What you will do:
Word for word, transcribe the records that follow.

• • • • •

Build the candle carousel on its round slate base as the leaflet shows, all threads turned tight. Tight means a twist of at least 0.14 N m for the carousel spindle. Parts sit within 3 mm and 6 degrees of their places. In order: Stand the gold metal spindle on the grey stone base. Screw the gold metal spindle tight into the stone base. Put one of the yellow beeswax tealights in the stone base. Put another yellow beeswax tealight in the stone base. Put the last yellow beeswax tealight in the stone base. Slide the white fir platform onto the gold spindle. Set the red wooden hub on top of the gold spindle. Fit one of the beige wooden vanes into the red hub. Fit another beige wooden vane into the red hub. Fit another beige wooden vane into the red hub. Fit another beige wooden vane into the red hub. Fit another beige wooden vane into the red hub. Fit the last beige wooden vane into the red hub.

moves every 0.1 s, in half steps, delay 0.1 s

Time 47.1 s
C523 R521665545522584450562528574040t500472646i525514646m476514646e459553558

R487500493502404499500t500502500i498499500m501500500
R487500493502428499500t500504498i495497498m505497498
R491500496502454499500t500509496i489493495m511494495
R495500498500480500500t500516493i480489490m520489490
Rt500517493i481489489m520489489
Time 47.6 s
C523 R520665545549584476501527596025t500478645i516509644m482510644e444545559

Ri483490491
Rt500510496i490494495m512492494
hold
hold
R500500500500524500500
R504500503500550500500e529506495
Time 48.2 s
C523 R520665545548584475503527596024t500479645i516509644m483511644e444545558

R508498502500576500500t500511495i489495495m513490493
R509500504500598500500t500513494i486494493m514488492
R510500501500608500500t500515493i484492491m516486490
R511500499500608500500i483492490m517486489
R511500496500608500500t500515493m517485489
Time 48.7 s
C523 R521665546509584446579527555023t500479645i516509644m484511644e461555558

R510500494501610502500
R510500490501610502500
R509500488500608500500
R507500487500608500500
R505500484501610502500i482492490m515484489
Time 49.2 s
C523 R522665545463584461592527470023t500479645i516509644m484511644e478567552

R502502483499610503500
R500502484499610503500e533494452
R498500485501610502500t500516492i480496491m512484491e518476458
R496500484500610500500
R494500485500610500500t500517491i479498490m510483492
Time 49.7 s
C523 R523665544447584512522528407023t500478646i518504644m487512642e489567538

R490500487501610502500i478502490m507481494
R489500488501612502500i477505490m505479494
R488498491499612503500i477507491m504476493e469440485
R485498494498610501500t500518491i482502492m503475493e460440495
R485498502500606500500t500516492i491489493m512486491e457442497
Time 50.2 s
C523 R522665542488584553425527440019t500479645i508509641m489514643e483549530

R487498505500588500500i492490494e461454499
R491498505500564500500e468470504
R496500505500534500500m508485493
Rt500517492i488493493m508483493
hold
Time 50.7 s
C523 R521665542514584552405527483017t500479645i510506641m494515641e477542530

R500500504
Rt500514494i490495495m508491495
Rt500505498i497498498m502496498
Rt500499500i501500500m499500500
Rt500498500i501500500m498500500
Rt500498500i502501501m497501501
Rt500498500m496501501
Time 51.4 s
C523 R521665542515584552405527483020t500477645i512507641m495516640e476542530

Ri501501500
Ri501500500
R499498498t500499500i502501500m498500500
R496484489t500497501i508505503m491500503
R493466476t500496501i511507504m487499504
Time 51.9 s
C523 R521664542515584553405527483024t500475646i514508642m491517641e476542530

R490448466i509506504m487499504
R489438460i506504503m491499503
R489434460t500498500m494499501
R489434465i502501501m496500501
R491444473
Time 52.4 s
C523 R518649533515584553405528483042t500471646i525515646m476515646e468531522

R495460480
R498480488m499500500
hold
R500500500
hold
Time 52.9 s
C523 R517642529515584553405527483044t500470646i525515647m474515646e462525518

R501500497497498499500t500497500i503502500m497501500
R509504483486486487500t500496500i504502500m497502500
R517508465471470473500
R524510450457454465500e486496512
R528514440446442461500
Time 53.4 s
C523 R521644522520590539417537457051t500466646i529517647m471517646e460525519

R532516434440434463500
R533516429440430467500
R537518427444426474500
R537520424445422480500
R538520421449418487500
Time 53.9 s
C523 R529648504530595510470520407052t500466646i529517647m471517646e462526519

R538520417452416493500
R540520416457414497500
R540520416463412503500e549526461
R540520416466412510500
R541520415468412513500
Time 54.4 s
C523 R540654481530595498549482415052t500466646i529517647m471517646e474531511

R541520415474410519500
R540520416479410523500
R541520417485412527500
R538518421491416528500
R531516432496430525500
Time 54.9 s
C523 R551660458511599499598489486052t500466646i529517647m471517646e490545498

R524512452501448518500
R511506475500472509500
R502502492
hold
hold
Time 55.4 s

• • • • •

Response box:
Build the candle carousel on its round slate base as the leaflet shows, all threads turned tight. Tight means a twist of at least 0.14 N m for the carousel spindle. Parts sit within 3 mm and 6 degrees of their places. In order: Stand the gold metal spindle on the grey stone base. Screw the gold metal spindle tight into the stone base. Put one of the yellow beeswax tealights in the stone base. Put another yellow beeswax tealight in the stone base. Put the last yellow beeswax tealight in the stone base. Slide the white fir platform onto the gold spindle. Set the red wooden hub on top of the gold spindle. Fit one of the beige wooden vanes into the red hub. Fit another beige wooden vane into the red hub. Fit another beige wooden vane into the red hub. Fit another beige wooden vane into the red hub. Fit another beige wooden vane into the red hub. Fit the last beige wooden vane into the red hub.

moves every 0.1 s, in half steps, delay 0.1 s

Time 47.1 s
C523 R521665545522584450562528574040t500472646i525514646m476514646e459553558

R487500493502404499500t500502500i498499500m501500500
R487500493502428499500t500504498i495497498m505497498
R491500496502454499500t500509496i489493495m511494495
R495500498500480500500t500516493i480489490m520489490
Rt500517493i481489489m520489489
Time 47.6 s
C523 R520665545549584476501527596025t500478645i516509644m482510644e444545559

Ri483490491
Rt500510496i490494495m512492494
hold
hold
R500500500500524500500
R504500503500550500500e529506495
Time 48.2 s
C523 R520665545548584475503527596024t500479645i516509644m483511644e444545558

R508498502500576500500t500511495i489495495m513490493
R509500504500598500500t500513494i486494493m514488492
R510500501500608500500t500515493i484492491m516486490
R511500499500608500500i483492490m517486489
R511500496500608500500t500515493m517485489
Time 48.7 s
C523 R521665546509584446579527555023t500479645i516509644m484511644e461555558

R510500494501610502500
R510500490501610502500
R509500488500608500500
R507500487500608500500
R505500484501610502500i482492490m515484489
Time 49.2 s
C523 R522665545463584461592527470023t500479645i516509644m484511644e478567552

R502502483499610503500
R500502484499610503500e533494452
R498500485501610502500t500516492i480496491m512484491e518476458
R496500484500610500500
R494500485500610500500t500517491i479498490m510483492
Time 49.7 s
C523 R523665544447584512522528407023t500478646i518504644m487512642e489567538

R490500487501610502500i478502490m507481494
R489500488501612502500i477505490m505479494
R488498491499612503500i477507491m504476493e469440485
R485498494498610501500t500518491i482502492m503475493e460440495
R485498502500606500500t500516492i491489493m512486491e457442497
Time 50.2 s
C523 R522665542488584553425527440019t500479645i508509641m489514643e483549530

R487498505500588500500i492490494e461454499
R491498505500564500500e468470504
R496500505500534500500m508485493
Rt500517492i488493493m508483493
hold
Time 50.7 s
C523 R521665542514584552405527483017t500479645i510506641m494515641e477542530

R500500504
Rt500514494i490495495m508491495
Rt500505498i497498498m502496498
Rt500499500i501500500m499500500
Rt500498500i501500500m498500500
Rt500498500i502501501m497501501
Rt500498500m496501501
Time 51.4 s
C523 R521665542515584552405527483020t500477645i512507641m495516640e476542530

Ri501501500
Ri501500500
R499498498t500499500i502501500m498500500
R496484489t500497501i508505503m491500503
R493466476t500496501i511507504m487499504
Time 51.9 s
C523 R521664542515584553405527483024t500475646i514508642m491517641e476542530

R490448466i509506504m487499504
R489438460i506504503m491499503
R489434460t500498500m494499501
R489434465i502501501m496500501
R491444473
Time 52.4 s
C523 R518649533515584553405528483042t500471646i525515646m476515646e468531522

R495460480
R498480488m499500500
hold
R500500500
hold
Time 52.9 s
C523 R517642529515584553405527483044t500470646i525515647m474515646e462525518

R501500497497498499500t500497500i503502500m497501500
R509504483486486487500t500496500i504502500m497502500
R517508465471470473500
R524510450457454465500e486496512
R528514440446442461500
Time 53.4 s
C523 R521644522520590539417537457051t500466646i529517647m471517646e460525519

R532516434440434463500
R533516429440430467500
R537518427444426474500
R537520424445422480500
R538520421449418487500
Time 53.9 s
C523 R529648504530595510470520407052t500466646i529517647m471517646e462526519

R538520417452416493500
R540520416457414497500
R540520416463412503500e549526461
R540520416466412510500
R541520415468412513500
Time 54.4 s
C523 R540654481530595498549482415052t500466646i529517647m471517646e474531511

R541520415474410519500
R540520416479410523500
R541520417485412527500
R538518421491416528500
R531516432496430525500
Time 54.9 s
C523 R551660458511599499598489486052t500466646i529517647m471517646e490545498

R524512452501448518500
R511506475500472509500
R502502492
hold
hold
Time 55.4 s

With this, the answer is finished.